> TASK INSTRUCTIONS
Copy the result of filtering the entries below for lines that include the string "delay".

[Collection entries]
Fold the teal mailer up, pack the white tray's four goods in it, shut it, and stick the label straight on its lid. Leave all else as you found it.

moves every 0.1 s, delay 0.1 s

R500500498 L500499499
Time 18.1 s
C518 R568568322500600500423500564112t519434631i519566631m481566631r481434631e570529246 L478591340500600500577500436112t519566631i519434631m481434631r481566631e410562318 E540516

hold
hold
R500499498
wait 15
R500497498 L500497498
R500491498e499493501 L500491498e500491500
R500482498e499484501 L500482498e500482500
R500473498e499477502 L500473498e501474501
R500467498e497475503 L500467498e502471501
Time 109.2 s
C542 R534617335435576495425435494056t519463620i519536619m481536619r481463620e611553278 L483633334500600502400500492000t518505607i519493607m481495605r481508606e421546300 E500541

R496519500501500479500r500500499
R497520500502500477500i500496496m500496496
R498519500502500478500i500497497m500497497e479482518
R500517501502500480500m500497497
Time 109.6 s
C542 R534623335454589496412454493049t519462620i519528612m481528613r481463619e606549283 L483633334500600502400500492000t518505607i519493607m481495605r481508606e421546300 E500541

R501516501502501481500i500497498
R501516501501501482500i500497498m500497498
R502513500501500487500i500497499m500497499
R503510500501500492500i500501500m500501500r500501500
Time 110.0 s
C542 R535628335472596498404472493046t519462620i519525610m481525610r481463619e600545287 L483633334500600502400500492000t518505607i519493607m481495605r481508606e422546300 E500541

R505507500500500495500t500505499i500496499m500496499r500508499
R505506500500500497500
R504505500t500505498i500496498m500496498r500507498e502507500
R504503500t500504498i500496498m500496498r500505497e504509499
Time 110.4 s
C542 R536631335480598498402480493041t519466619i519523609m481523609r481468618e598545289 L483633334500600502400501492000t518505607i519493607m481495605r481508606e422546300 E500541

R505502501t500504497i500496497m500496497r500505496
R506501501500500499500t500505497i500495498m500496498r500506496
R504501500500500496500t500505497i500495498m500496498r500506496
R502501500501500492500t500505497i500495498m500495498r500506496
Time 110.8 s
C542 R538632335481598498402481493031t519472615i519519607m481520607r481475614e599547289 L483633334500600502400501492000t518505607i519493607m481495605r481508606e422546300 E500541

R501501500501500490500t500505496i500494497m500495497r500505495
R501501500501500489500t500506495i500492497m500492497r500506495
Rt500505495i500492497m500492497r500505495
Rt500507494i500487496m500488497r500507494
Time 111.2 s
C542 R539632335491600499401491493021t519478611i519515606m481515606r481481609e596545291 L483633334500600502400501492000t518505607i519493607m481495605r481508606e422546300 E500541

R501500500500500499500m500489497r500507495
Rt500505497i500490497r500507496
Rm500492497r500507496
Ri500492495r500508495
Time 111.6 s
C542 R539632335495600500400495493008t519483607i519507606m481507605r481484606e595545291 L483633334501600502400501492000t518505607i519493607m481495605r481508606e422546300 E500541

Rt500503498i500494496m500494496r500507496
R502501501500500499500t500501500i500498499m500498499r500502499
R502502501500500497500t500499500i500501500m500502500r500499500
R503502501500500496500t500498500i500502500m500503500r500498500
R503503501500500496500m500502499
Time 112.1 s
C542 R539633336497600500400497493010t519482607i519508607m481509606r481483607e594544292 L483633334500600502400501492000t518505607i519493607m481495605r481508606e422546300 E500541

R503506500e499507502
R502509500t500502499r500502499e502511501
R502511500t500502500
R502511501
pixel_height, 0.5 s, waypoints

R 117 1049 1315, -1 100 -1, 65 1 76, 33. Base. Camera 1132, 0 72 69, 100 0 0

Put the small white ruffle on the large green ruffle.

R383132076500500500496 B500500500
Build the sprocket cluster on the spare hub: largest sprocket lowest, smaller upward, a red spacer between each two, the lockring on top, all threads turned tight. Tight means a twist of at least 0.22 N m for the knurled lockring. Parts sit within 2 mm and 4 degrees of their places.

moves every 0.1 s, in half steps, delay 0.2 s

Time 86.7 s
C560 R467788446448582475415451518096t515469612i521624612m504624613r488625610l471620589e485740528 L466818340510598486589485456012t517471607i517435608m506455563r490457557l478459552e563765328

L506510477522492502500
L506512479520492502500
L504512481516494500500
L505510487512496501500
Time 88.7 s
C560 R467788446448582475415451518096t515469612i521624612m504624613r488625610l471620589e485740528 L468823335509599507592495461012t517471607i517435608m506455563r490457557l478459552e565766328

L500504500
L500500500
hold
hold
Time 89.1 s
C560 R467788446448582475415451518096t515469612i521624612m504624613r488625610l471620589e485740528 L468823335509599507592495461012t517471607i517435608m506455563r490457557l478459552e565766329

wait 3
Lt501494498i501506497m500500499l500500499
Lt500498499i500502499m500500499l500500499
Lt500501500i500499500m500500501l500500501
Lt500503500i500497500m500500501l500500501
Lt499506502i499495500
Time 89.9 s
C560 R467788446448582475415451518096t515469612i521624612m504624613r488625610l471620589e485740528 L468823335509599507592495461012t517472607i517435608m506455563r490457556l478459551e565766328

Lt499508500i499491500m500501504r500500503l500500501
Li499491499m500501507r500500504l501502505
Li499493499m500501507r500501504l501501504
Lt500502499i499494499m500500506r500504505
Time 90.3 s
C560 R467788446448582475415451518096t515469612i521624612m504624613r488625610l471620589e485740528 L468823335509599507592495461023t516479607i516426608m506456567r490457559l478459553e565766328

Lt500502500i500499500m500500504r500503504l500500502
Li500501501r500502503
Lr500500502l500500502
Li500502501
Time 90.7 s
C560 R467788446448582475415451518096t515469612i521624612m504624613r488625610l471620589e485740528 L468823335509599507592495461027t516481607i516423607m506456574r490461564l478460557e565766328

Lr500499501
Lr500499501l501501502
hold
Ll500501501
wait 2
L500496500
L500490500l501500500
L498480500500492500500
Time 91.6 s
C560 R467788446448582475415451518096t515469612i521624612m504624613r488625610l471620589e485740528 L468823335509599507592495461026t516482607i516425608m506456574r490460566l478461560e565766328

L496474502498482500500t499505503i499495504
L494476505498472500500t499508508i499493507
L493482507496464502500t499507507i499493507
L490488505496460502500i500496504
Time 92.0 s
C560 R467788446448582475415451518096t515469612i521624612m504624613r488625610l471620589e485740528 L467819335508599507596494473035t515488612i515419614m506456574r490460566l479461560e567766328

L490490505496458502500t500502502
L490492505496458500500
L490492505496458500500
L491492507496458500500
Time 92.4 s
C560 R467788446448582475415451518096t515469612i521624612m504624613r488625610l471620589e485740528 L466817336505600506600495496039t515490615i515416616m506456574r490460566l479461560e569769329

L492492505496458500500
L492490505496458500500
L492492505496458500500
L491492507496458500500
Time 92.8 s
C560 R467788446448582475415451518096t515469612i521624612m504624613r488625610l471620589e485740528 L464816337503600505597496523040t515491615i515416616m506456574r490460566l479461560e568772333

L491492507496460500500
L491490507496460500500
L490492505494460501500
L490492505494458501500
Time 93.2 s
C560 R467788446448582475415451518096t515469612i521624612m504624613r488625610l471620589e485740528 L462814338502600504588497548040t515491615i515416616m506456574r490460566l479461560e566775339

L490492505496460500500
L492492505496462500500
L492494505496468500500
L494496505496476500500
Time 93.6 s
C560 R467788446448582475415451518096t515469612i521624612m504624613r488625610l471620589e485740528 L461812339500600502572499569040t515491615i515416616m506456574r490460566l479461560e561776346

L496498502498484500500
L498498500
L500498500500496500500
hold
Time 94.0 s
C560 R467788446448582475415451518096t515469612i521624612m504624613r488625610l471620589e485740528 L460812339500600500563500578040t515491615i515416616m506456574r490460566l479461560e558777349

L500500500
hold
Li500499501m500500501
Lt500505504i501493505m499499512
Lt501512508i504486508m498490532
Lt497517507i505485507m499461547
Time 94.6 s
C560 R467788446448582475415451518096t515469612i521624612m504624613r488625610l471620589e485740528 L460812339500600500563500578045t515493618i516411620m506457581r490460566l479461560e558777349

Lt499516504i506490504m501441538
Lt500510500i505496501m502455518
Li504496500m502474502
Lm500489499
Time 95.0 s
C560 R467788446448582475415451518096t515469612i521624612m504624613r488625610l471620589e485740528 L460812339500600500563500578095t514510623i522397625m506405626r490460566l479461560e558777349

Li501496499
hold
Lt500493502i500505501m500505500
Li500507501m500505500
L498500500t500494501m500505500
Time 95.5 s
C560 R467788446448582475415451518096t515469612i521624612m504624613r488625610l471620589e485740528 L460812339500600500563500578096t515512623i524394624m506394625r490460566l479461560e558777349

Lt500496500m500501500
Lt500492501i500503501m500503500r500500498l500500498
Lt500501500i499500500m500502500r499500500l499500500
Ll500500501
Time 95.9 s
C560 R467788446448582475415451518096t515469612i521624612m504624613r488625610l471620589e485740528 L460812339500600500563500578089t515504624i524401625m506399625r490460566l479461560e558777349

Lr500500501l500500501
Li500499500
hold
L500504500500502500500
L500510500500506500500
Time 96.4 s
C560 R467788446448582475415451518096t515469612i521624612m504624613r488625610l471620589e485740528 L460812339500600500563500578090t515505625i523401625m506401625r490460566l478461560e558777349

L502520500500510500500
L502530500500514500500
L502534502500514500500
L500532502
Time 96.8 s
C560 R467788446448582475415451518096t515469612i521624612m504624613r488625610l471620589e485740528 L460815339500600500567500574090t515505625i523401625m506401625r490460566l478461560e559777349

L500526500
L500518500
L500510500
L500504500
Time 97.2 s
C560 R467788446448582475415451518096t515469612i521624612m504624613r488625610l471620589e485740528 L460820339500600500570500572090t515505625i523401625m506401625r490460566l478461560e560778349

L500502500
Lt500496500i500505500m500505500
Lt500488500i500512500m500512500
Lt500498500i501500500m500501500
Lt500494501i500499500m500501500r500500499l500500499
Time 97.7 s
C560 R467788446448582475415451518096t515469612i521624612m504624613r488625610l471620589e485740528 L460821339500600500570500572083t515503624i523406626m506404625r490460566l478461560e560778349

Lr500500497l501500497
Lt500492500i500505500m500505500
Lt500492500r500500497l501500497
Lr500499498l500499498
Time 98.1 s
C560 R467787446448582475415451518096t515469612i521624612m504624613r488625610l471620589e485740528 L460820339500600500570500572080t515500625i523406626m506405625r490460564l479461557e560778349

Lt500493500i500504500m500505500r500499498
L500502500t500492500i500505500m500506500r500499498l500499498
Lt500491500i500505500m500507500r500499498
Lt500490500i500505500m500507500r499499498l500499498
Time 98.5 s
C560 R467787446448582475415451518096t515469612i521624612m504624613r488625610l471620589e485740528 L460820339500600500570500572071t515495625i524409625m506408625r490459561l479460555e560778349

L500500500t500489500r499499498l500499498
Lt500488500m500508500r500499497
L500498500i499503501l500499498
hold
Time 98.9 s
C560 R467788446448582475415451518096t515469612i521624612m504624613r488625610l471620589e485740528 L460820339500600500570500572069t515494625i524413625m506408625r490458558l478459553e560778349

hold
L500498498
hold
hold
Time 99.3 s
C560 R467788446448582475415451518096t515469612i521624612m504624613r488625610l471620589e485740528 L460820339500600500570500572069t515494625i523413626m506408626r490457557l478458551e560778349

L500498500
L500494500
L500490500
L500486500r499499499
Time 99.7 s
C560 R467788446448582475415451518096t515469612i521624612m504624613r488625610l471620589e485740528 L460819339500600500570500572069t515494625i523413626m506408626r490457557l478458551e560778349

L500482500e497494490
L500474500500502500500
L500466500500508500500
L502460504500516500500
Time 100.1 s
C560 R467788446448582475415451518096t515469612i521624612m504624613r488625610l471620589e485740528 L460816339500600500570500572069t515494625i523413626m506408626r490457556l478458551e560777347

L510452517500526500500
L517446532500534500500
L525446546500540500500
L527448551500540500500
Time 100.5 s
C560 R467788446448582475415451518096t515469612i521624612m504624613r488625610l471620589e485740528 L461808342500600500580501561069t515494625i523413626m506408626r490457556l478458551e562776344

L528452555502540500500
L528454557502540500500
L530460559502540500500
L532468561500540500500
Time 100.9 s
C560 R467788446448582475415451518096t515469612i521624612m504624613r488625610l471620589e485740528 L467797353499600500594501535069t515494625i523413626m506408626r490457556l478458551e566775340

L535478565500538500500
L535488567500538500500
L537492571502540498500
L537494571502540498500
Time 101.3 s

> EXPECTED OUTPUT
moves every 0.1 s, delay 0.1 s
moves every 0.1 s, in half steps, delay 0.2 s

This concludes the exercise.